Когда мы с Чарли впервые вошли в спальню матери в четверг, двадцать девятого января, произошедшие с ней перемены потрясли меня до тошноты. Она потеряла, казалось, весь свой живой вес — фигура в постели представляла собой скелет, обвитый сухожилиями и обтянутый сухой крапчатой кожей. Она напомнила мне — невольная ассоциация! — мертвого птенчика, однажды найденного мной в нашем саду в далеком детстве. Как и у птичьего трупика (с ужасными, бесперыми, сложенными крылышками), темная, испещренная коричневыми пятнами кожа у матери была прозрачной, и под ней проступало все, что должно быть сокрыто от глаз.
Ее глаза — едва видные под полуопущенными веками — все еще быстро, суетливо двигались туда- сюда, точно воробышки в западне.
Но к ней действительно отчасти вернулись голосовые способности. Когда я в тот четверг стоял у постели матери, она непрестанно корчилась, конвульсивно дергала согнутыми в локте руками, похожими на сложенные птичьи крылышки, судорожно шевелила скрюченными пальцами — и кричала. Не столько кричала, сколько рычала — словно каллиопа, в чьи трубки нагнетается под чудовищным давлением пар, — и от этих звуков редкие волосы, что еще остались на моей голове, шевелились от ужаса.
Мать корчилась и стонала, и я тоже начал корчиться и стонать. Должно быть, это произвело жуткое впечатление на Чарли, которому пришлось подхватить меня под руку, чтобы я не упал. (Миссис Уэллс поспешно удалилась при моем появлении и продолжала избегать меня все три дня, проведенные мной в материнском доме. Я не имел возможности — да и особых причин — объяснить старухе, чем я занимался ночью, когда она увидела, как я задираю ночную рубашку матери с целью взглянуть на оставленную жуком ранку. Объяснять свои поступки слугам не принято.)
Я корчился, стонал — и явственно чувствовал, как корчится и мечется взад-вперед скарабей в моем мозгу. Я догадывался — я знал, — что точно такой же скарабей, живущий в мозгу у матери, реагирует на мое присутствие (и присутствие моего паразита).

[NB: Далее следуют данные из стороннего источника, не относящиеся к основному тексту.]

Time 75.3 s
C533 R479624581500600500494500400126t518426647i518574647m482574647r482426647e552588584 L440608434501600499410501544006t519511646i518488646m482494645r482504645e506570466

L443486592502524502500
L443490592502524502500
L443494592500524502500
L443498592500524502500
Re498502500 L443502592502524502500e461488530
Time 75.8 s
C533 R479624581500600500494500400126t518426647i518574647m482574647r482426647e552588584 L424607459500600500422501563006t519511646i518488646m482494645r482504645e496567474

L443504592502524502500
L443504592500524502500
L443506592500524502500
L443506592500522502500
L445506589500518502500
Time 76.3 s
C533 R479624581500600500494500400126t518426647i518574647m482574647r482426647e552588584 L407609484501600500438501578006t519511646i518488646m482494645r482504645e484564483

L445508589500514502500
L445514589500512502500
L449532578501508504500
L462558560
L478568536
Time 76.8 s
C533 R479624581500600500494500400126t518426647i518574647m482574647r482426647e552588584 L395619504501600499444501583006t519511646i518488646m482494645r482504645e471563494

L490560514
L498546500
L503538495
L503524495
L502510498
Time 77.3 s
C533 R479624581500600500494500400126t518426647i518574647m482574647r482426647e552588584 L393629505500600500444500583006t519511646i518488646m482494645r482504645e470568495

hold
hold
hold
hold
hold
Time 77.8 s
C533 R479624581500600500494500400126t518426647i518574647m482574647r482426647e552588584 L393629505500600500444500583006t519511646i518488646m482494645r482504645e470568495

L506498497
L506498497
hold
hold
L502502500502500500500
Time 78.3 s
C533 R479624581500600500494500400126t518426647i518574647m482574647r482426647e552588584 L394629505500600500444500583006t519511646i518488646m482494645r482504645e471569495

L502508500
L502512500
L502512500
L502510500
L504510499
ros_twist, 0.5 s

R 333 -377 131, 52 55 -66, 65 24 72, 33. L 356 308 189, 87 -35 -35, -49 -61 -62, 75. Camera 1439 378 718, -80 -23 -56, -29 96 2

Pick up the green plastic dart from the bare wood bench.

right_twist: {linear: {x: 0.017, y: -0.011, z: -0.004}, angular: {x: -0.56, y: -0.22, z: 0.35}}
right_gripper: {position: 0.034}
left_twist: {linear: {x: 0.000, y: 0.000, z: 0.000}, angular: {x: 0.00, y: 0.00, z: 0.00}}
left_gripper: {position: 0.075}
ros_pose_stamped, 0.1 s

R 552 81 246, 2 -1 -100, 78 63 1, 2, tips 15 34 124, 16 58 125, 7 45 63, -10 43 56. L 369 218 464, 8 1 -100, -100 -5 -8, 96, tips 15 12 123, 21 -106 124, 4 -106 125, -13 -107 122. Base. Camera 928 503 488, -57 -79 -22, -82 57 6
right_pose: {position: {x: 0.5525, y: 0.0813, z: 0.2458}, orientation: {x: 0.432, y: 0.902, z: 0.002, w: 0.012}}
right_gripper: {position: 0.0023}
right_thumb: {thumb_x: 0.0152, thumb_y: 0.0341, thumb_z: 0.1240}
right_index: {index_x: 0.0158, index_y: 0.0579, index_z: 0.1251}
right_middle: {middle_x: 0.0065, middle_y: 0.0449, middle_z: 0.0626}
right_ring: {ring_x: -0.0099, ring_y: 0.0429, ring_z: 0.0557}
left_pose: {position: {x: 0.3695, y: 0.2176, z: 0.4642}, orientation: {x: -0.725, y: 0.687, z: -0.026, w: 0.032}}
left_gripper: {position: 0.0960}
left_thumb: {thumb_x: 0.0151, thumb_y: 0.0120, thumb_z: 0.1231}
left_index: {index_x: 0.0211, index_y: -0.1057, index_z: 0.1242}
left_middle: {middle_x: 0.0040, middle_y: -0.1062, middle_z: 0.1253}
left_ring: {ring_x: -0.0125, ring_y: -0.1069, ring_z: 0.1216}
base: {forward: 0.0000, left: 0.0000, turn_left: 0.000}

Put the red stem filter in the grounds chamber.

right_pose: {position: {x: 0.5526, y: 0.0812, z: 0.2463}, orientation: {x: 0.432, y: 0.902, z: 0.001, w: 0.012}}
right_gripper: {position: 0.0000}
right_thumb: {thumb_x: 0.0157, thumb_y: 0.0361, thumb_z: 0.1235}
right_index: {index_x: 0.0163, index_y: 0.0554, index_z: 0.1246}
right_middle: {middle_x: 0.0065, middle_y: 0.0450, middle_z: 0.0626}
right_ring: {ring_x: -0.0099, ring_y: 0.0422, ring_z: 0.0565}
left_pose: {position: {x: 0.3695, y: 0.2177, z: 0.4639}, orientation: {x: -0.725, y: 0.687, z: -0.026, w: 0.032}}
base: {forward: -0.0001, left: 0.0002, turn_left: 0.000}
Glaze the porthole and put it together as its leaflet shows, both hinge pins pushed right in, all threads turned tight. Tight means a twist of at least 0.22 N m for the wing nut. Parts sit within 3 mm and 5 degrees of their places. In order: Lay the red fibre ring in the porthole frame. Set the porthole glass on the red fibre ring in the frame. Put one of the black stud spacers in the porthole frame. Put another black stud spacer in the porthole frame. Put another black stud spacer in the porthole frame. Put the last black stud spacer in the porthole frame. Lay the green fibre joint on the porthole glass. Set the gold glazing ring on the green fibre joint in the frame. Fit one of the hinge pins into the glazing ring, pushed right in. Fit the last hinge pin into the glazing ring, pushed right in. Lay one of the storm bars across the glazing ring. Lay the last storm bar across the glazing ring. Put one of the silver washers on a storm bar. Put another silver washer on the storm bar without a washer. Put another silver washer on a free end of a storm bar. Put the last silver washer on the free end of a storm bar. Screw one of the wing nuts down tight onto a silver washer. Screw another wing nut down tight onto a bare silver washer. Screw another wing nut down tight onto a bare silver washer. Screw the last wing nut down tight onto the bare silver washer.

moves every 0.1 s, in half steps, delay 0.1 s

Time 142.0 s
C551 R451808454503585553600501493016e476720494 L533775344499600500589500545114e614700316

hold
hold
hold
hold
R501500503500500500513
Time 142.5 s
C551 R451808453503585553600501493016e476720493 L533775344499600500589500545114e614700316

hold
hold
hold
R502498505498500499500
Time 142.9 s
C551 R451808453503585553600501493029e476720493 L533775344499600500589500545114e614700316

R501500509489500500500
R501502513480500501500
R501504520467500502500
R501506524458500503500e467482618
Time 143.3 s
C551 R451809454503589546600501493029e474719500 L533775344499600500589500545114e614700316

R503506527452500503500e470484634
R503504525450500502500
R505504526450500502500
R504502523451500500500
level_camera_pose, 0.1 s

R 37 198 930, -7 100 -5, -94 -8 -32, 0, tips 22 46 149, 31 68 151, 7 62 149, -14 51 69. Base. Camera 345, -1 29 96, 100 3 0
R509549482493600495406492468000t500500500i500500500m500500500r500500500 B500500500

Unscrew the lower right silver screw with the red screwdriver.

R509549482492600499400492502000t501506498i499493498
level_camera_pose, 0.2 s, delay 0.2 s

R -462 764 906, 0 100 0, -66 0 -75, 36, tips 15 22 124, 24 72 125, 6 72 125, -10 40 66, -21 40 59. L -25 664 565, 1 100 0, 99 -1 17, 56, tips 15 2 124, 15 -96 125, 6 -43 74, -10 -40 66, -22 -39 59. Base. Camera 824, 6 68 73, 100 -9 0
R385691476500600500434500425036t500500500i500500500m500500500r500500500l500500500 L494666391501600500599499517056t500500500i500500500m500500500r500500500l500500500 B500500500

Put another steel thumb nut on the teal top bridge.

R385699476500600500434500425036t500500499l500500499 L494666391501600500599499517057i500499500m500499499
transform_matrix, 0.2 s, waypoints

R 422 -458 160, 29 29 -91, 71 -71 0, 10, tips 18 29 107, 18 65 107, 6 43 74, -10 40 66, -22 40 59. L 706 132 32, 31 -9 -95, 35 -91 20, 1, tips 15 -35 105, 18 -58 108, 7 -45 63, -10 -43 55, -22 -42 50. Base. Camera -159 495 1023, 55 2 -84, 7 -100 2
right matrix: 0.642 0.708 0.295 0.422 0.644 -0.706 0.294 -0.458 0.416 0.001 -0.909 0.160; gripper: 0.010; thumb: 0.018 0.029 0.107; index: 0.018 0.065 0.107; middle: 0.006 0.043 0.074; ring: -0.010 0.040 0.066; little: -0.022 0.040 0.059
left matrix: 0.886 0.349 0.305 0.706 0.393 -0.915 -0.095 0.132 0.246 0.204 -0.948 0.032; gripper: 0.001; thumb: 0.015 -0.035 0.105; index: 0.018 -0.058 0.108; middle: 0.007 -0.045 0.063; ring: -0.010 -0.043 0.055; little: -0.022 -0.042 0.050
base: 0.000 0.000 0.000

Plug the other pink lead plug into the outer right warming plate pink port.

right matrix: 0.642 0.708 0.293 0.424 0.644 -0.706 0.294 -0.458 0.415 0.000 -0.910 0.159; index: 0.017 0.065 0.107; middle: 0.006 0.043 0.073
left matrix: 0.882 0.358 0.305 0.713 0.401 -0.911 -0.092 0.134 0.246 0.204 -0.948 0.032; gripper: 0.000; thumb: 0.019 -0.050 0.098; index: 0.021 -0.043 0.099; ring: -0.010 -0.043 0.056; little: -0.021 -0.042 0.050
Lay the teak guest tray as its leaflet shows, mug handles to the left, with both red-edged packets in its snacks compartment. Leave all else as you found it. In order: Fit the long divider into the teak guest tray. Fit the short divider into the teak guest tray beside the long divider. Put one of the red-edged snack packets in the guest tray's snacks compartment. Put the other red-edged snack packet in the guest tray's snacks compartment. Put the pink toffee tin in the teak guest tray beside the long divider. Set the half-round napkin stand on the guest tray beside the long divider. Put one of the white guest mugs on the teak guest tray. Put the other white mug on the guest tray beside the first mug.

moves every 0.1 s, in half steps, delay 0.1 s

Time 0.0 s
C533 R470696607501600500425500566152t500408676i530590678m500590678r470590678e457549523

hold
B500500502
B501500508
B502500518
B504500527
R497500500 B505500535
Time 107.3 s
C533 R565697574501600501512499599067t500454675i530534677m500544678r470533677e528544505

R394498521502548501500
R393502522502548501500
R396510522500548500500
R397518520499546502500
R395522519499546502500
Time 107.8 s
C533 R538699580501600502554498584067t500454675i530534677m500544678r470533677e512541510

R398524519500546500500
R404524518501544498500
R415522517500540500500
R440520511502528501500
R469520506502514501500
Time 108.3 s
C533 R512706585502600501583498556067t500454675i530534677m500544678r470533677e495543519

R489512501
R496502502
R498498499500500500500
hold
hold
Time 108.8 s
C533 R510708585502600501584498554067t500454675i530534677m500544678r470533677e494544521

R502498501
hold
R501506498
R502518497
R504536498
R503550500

Вконец обессиленный, я застонал и упал в объятья Чарли. Он чуть не волоком дотащил меня до дивана в соседней комнате. Крики матери стали тише, едва мы вышли из спальни. Мой скарабей угомонился. Я краем глаза увидел миссис Уэллс, торопливо прошмыгнувшую мимо, пока Чарли укладывал меня на диван возле камина в гостиной.
Так продолжалось все три дня, что я провел с матерью — вернее, с пронзительно визжащим, бьющимся в конвульсиях, корчащимся от дикой боли существом, которое в прошлом было моей матерью, — в коттедже в Саутборо близ Танбридж-Уэллса.
Слава богу, Чарли все время находился там — миссис Уэллс наверняка оставила бы свои обязанности сиделки, не будь между нами такого буфера. Если Чарли и задавался вопросом, почему мы с миссис Уэллс стараемся ни минуты не оставаться наедине, он так ничего и не спросил. В пятницу приехал Фрэнк Берд — он снова сказал, что надежды нет, и сделал матери укол морфия, чтобы она заснула. Вечером, перед своим отъездом, он сделал укол морфия и мне. Наверное, то были единственные несколько часов тишины, когда бедный Чарли, мучимый желудочными резями, смог наконец немного поспать, оставив мать под присмотром миссис Уэллс.
Я пытался работать, пока находился в материнском доме. Я привез с собой лакированную оловянную коробку с черновыми записями, заметками, выписками из энциклопедии и часами сидел за крохотным столом у окна, но в моей правой руке, казалось, совсем не было сил. Чтобы макнуть перо в чернила, мне приходилось перекладывать его в левую руку. Но слова все равно не лились на бумагу. Три дня кряду я тупо смотрел на белый лист бумаги, не оскверненный моей писаниной, если не считать трех-четырех корявых строчек, вымаранных мной в конечном счете.
Через три таких бесплодных дня мы с братом перестали делать вид, будто мое присутствие там необходимо. Матери становилось гораздо хуже, когда я к ней приближался; стоило мне войти к ней в спальню, она начинала корчиться, биться в судорогах, пронзительно вопить, и у меня тоже боль неуклонно усиливалась, покуда я не падал в обморок или не удалялся прочь.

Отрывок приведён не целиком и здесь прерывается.